## Setup

```
conda create -p ./penv python=3.11 -y
conda activate ./penv
pip install torch==2.5.1 torchvision==0.20.1 --index-url https://download.pytorch.org/whl/cu118
pip install -r requirements.txt
pip install vllm==0.8.5 # added this later for mistral, annoying
```

## Sample command

```
python src/inference.py \
    --solver_model_name Qwen/Qwen3-0.6B \
    --verifier_model_name Qwen/Qwen3-0.6B \
    --dataset_name gsm \
    --dataset_subset_ratio 0.01 \
    --output_dir result
```

## Custom Problem Generators

2/3SAT, 4x4 or 9x9 Sudoku, and variable sized square matrix multiplication datasets can be generated on the fly.
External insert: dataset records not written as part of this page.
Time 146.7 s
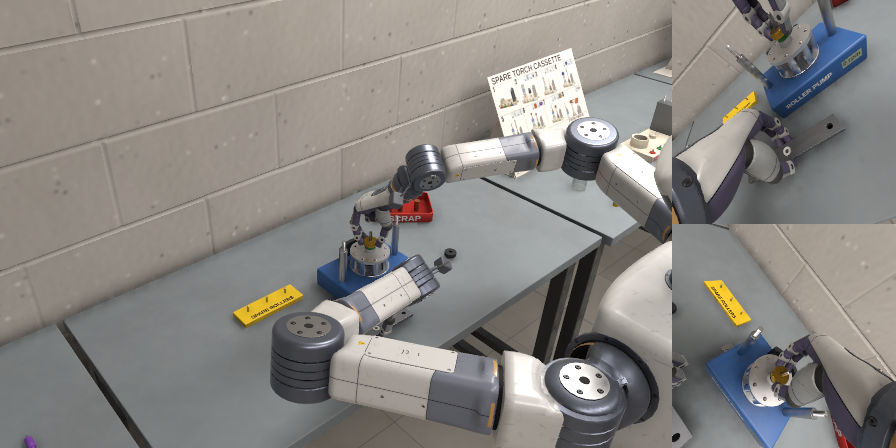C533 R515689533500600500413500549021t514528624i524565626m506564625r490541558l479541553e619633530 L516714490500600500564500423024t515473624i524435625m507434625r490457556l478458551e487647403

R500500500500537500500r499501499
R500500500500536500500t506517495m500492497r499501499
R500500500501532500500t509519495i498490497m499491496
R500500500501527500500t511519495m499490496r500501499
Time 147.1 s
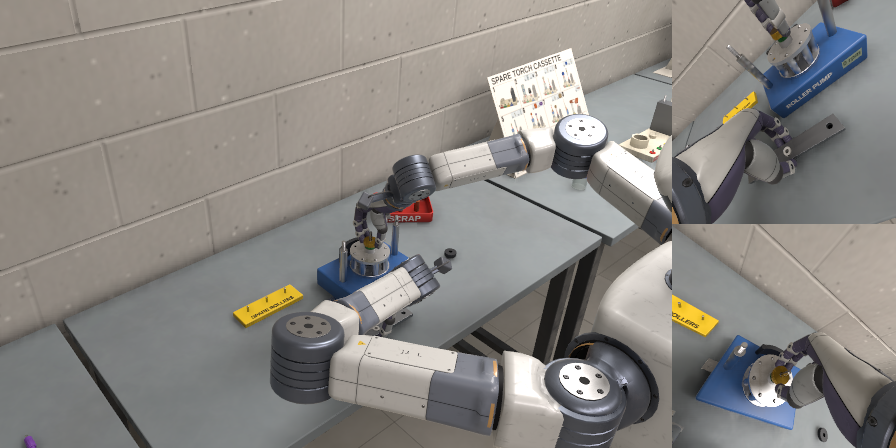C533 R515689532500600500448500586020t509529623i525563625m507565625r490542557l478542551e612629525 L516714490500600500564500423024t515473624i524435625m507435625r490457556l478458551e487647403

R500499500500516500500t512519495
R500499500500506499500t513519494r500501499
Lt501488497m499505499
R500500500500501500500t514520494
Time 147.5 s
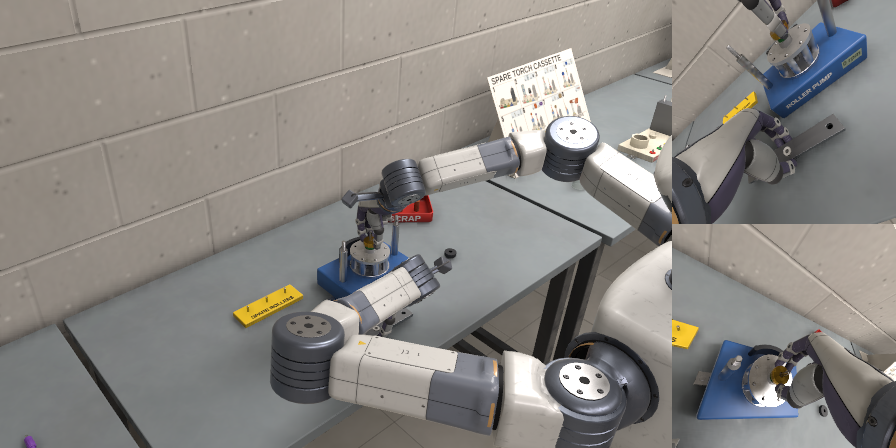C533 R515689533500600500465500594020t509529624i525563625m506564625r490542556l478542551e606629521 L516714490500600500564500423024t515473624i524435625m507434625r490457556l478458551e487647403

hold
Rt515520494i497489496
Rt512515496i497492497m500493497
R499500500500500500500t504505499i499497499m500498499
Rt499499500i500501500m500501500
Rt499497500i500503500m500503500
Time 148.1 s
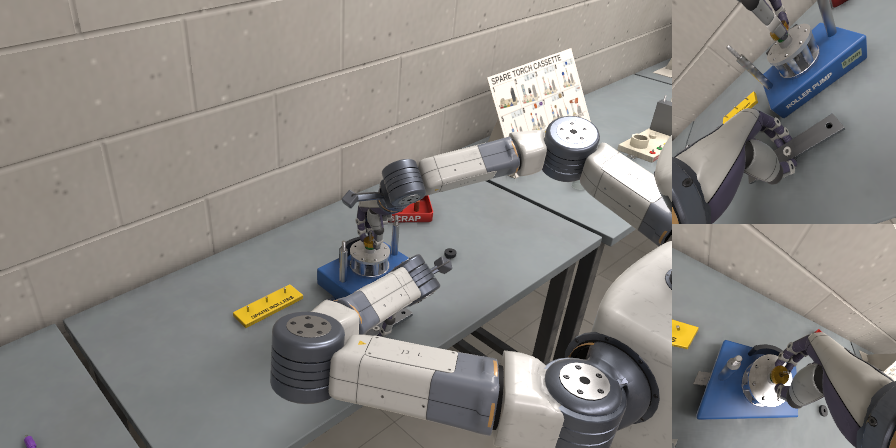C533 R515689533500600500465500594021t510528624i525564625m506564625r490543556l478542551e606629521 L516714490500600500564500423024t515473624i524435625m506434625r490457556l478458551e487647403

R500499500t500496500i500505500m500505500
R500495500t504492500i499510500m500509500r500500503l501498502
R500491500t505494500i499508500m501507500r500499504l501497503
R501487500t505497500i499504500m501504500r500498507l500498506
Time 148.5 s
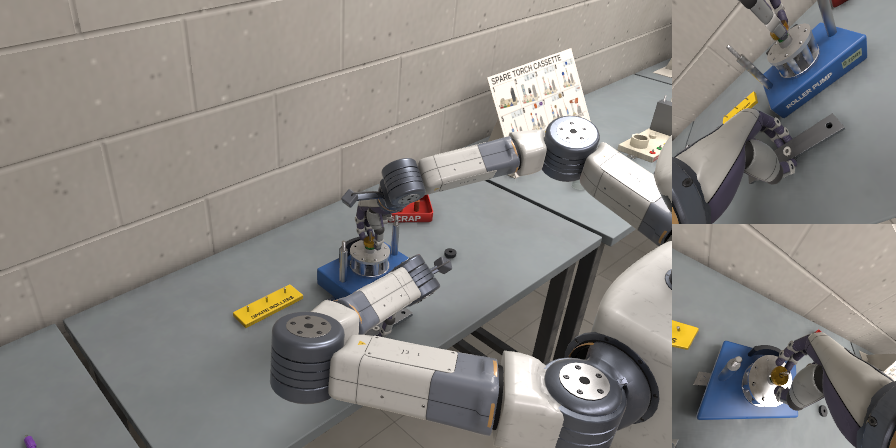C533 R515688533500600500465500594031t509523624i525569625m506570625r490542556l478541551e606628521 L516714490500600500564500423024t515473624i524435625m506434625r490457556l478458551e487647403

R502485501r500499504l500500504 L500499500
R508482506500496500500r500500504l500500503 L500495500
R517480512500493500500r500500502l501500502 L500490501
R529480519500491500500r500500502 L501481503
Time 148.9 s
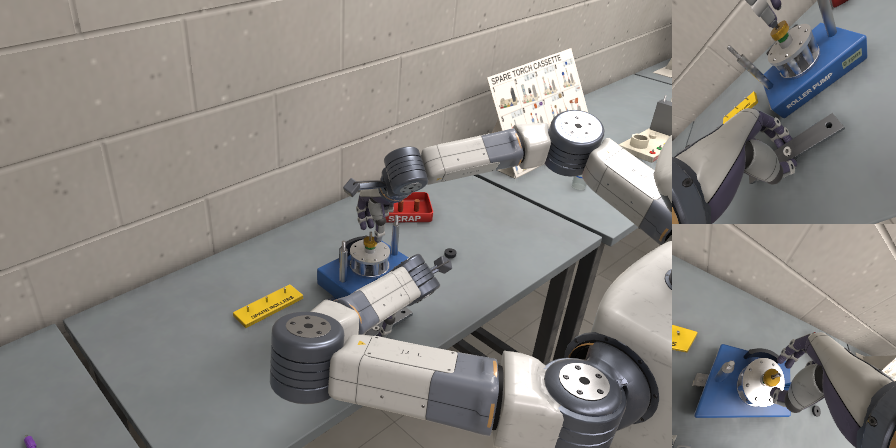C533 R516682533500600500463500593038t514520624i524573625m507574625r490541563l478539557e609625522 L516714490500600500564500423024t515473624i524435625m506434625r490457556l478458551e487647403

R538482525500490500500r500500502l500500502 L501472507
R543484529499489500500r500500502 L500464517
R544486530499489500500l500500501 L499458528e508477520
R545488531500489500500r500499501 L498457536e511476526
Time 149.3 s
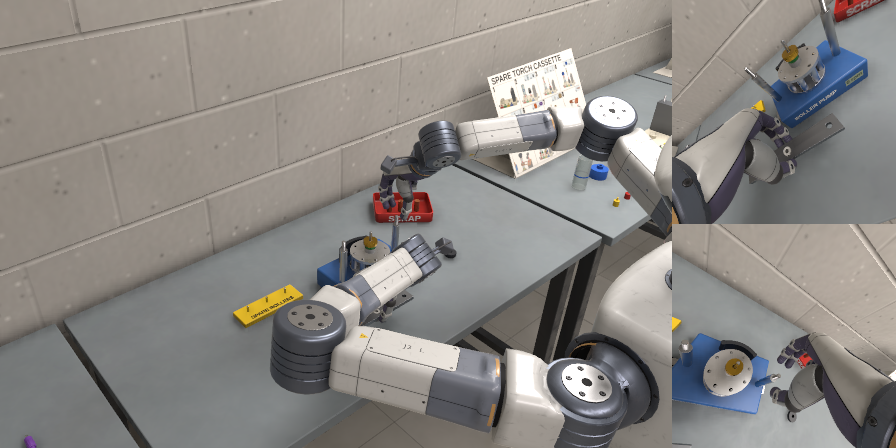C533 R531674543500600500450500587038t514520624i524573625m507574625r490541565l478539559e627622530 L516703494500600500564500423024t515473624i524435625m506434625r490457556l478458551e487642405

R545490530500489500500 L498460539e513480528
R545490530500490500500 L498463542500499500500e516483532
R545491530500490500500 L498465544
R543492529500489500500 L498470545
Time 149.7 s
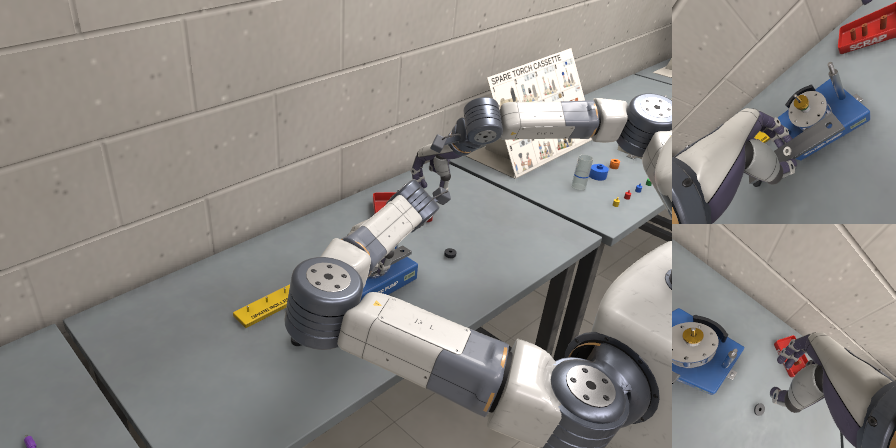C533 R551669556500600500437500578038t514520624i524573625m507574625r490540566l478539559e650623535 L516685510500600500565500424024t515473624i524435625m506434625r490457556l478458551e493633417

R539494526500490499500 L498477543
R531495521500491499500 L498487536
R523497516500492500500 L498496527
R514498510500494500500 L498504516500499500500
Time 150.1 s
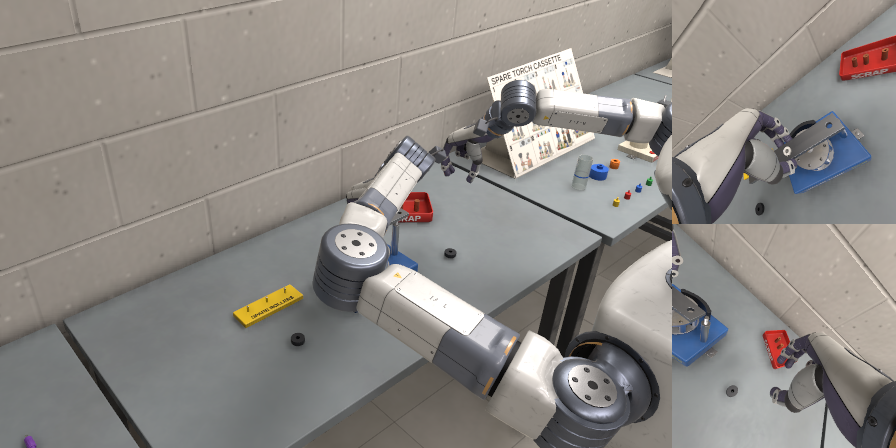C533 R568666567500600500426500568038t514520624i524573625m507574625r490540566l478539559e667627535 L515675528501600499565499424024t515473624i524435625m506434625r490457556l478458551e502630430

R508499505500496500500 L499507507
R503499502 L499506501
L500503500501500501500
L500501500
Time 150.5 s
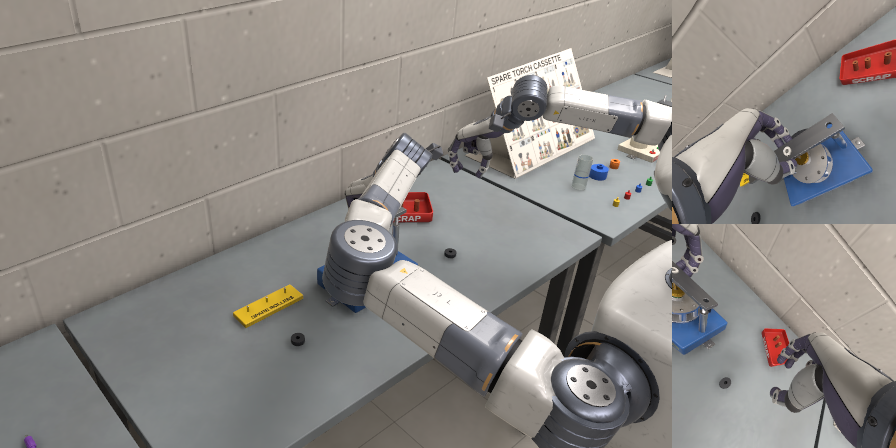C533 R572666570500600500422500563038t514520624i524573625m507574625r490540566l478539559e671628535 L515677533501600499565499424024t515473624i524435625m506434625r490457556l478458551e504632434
In `--data_generation_kwargs`, you should always provide every CLI argument in the data generation script (except `output_path`) in the order they appear in the data generation script for the best caching behavior. Examples:
```
# SAT
python src/inference.py \
    --solver_model_name Qwen/Qwen3-0.6B \
    --verifier_model_name Qwen/Qwen3-0.6B \
    --dataset_name sat \
    --dataset_subset_ratio 0.1 \
    --data_generation_kwargs "sat_type=2,num_samples=100,min_vars=2,max_vars=8,min_clauses=2,max_clauses=8,seed=42" \
    --output_dir result

# Sudoku
python src/inference.py \
    --solver_model_name Qwen/Qwen3-0.6B \
    --verifier_model_name Qwen/Qwen3-0.6B \
    --dataset_name sudoku \
    --dataset_subset_ratio 0.1 \
    --data_generation_kwargs "size=4,num_samples=100,min_empty=4,max_empty=8,seed=42" \
    --output_dir result

# Matmul
python src/inference.py \
    --solver_model_name Qwen/Qwen3-0.6B \
    --verifier_model_name Qwen/Qwen3-0.6B \
    --dataset_name matmul \
    --dataset_subset_ratio 0.1 \
    --data_generation_kwargs "size=5,num_samples=100,min_val=-5,max_val=5,seed=42" \
    --output_dir result
```

## Cache System

All solver outputs are automatically cached and loaded with no extra CLI arguments! But you can disable loading or saving cache if you want. I think (hope) the cache system is very robust. Whenever you add a dataset or change any argument affecting solver outputs, you should run a `--no_verify` run to populate the cache, then all future verification can be ran very fast.